Un brivido; una cosa banale, ma non scontata, qualcosa che testimonia un’emozione vera al di là di tutti i performismi. Fulminacci ci invita con questo album ad apprezzare i rapporti nella sua semplicità, nella sua fragilità per il solo fatto di esistere. Abbiamo parlato di amore nello scorso numero e di quanto sia il distacco a volte a farci apprezzare ciò che c’è stato nella anormalità della connessione, ma perché? E perché non possiamo apprezzare il sapore di un po’ di olio su un pezzo di pane anche quando hai mille altri sapori davanti a te più esplosivi, più complessi? In Niente di particolare racconta la fine di un’epoca, dei ventisei anni, con l’incredulità nascosta dall’ironia.

Tra noi non c'è
Niente di particolare
Niente di che
Olio su un pezzo di pane
Il resto solo chiacchiere
Tutto qua, finale di stagione
Fulminacci, Niente di particolare, 2026

Fine è una parola che fa paura solo perchè segna un cambiamento e, talvolta, per fuggire da questo disagio preferiamo sminuire ciò che ès tato e sperare che nel futuro ci sarà altro, ciò che vale davvero la pena di essere vissuto. Nella mia vita non ho perso nessun amore, ma tanti rapporti e persone care ed è sempre bello ricordarsi della fortuna di aver avuto, anche per un momento, una vicinanza. Una mia cara amica mi disse una volta che l’amicizia è come un triangolo e noi in quel momento eravamo all’apice, nel momento di massima vicinanza, comunanza, condivisione, ma che eravamo destinate ad allontanarci. In un primo momento ci rimasi male, ma col tempo questa lucidità mi ha fatto apprezzare i piccoli momenti in cui ci vediamo, una volta all’anno, le chiamate che ci scambiamo ogni tanto. In un modo in cui ci sentiamo spesso troppo soli, la connessione con un’altra persona è una cosa semplice, ma non scontata, come un pezzo di pane con l’olio, ma si scontra la paura di crescere ed evolversi.

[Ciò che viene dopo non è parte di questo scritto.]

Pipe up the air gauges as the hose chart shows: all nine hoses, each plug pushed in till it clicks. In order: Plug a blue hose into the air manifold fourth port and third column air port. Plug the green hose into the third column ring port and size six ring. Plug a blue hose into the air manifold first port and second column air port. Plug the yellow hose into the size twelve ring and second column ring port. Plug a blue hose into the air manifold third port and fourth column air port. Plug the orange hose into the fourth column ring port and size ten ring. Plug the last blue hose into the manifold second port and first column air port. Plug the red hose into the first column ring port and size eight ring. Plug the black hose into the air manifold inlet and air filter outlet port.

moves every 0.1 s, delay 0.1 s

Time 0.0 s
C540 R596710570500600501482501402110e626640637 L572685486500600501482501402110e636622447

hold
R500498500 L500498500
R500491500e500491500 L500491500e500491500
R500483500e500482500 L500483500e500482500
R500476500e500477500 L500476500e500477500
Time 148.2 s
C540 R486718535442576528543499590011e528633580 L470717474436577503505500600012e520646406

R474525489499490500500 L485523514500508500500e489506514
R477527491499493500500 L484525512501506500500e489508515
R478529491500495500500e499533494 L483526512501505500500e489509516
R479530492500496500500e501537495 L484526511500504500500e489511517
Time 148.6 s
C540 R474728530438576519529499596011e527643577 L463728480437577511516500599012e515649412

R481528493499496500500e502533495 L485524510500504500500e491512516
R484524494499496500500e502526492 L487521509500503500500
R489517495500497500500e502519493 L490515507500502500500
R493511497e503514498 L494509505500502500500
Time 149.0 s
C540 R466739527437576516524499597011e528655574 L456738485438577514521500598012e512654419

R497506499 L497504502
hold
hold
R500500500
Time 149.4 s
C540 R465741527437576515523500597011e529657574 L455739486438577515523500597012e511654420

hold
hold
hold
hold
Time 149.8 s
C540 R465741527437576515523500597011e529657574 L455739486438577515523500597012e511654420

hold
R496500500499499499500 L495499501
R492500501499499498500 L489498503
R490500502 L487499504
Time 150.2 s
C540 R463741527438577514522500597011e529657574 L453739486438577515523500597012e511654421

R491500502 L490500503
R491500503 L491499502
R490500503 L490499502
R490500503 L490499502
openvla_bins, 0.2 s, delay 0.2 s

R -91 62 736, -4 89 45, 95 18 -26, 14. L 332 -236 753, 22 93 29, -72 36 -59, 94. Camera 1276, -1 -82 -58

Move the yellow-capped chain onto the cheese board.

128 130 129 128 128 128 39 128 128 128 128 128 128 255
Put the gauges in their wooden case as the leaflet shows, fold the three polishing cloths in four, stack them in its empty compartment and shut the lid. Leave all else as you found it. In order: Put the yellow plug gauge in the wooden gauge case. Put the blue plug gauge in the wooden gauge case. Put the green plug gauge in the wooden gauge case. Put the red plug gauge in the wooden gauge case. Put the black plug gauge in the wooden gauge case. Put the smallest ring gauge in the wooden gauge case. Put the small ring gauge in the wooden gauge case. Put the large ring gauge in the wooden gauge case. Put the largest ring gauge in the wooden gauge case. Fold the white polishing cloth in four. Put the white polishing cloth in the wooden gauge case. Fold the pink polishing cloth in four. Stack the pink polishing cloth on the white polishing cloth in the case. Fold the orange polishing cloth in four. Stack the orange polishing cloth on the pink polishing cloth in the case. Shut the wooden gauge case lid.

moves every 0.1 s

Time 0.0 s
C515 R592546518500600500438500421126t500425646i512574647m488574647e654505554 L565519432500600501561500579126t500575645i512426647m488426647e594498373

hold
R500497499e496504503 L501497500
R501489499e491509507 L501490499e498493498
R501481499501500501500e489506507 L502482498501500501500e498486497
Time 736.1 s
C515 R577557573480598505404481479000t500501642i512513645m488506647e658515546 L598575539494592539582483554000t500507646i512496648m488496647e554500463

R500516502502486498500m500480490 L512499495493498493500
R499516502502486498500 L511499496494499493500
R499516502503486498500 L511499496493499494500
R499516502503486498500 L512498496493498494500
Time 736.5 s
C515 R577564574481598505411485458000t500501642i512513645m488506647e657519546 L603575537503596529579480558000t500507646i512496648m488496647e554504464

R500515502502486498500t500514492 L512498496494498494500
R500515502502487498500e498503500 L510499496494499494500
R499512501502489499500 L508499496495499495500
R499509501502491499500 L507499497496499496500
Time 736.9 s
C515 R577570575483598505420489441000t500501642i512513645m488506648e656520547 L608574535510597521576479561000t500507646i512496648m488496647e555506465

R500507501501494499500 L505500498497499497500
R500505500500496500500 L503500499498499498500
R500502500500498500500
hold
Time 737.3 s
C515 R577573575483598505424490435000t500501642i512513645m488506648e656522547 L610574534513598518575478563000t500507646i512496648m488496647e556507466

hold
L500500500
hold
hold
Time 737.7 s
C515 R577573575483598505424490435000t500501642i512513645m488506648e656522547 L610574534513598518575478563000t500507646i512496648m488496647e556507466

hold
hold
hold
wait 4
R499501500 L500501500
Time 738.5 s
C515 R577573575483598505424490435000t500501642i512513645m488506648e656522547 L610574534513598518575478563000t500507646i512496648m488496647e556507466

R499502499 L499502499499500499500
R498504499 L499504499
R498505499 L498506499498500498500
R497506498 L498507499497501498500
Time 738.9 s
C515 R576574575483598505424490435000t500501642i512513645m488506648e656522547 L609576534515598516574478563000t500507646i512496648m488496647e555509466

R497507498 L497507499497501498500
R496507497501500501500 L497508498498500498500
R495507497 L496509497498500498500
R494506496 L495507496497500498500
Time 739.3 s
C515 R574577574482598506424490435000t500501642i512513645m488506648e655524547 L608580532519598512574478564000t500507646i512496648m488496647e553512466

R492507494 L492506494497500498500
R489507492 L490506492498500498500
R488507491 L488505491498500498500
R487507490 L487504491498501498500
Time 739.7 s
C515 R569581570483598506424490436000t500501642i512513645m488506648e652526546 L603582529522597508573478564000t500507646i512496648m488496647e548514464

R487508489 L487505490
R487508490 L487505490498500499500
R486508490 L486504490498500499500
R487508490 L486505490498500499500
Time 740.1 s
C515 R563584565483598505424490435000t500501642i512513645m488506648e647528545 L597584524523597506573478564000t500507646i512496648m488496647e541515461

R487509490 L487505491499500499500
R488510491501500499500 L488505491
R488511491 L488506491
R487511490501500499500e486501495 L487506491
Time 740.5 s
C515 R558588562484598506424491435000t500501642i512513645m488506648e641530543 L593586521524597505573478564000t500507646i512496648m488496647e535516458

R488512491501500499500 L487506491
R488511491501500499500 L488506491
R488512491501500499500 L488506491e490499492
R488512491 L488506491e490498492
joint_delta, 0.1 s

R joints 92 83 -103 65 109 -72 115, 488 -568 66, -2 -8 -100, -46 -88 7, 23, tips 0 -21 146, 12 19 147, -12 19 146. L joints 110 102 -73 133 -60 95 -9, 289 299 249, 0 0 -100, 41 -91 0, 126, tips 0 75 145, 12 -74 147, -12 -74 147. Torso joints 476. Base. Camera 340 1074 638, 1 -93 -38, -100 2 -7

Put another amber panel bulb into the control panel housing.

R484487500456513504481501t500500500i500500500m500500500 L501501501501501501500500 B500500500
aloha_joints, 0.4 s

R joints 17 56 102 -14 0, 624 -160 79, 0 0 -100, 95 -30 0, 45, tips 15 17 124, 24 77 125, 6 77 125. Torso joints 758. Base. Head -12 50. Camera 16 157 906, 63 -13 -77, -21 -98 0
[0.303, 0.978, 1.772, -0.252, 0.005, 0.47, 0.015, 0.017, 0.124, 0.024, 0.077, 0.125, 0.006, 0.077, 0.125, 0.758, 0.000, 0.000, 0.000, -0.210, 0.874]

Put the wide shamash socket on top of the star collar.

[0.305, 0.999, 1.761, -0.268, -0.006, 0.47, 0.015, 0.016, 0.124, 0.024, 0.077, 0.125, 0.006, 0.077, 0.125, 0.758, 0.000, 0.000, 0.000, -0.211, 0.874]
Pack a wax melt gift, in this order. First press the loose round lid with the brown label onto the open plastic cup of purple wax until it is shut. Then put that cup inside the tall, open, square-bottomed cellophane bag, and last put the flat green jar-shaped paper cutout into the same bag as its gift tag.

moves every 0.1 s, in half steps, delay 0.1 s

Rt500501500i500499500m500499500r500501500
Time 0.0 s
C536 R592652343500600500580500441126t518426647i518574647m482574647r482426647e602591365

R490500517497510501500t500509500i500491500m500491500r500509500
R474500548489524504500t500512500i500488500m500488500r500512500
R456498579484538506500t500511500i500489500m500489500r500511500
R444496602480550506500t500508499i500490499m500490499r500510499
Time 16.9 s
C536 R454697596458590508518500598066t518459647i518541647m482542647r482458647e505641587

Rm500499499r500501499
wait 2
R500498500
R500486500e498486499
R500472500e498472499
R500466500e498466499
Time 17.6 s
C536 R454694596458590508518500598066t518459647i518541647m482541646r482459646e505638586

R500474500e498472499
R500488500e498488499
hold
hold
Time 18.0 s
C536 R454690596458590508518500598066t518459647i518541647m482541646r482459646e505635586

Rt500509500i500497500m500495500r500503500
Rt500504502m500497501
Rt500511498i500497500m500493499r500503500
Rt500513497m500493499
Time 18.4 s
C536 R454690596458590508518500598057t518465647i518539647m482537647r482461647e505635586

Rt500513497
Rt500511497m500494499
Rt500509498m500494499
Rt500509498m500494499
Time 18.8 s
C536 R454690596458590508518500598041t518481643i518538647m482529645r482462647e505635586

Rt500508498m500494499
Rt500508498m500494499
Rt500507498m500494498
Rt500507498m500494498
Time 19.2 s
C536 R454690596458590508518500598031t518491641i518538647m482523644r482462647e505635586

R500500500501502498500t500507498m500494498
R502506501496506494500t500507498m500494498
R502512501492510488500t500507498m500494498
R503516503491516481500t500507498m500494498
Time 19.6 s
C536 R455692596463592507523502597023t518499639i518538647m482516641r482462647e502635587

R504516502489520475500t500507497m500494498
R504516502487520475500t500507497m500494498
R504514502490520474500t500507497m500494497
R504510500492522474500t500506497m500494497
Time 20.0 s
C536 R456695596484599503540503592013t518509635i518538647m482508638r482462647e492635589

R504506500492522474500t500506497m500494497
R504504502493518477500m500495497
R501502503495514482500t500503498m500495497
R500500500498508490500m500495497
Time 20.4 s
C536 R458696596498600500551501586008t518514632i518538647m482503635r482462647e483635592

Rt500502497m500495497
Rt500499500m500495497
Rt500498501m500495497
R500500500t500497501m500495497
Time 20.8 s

Piangerai, solo per non ammettere mai
che c’è una fine e un inizio e chi si è visto si è visto.
Fulminacci, Fantasia 2000, 2026

Ammettere la fine e apprezzarne il percorso, significa anche crescere e, come dice in Mitomani, diventare grandi fa paura. Ci sono legami che cambiano forma. Crescere significa anche riconoscere che può esistere altro, anche quando il presente sembrava tutto, sembrava infinito. Ma un’era, per essere tale, ha bisogno di un inizio e una fine e forse serve distanza per capirlo: che alla fine era solo quello, olio su un pezzo di pane. E bastava.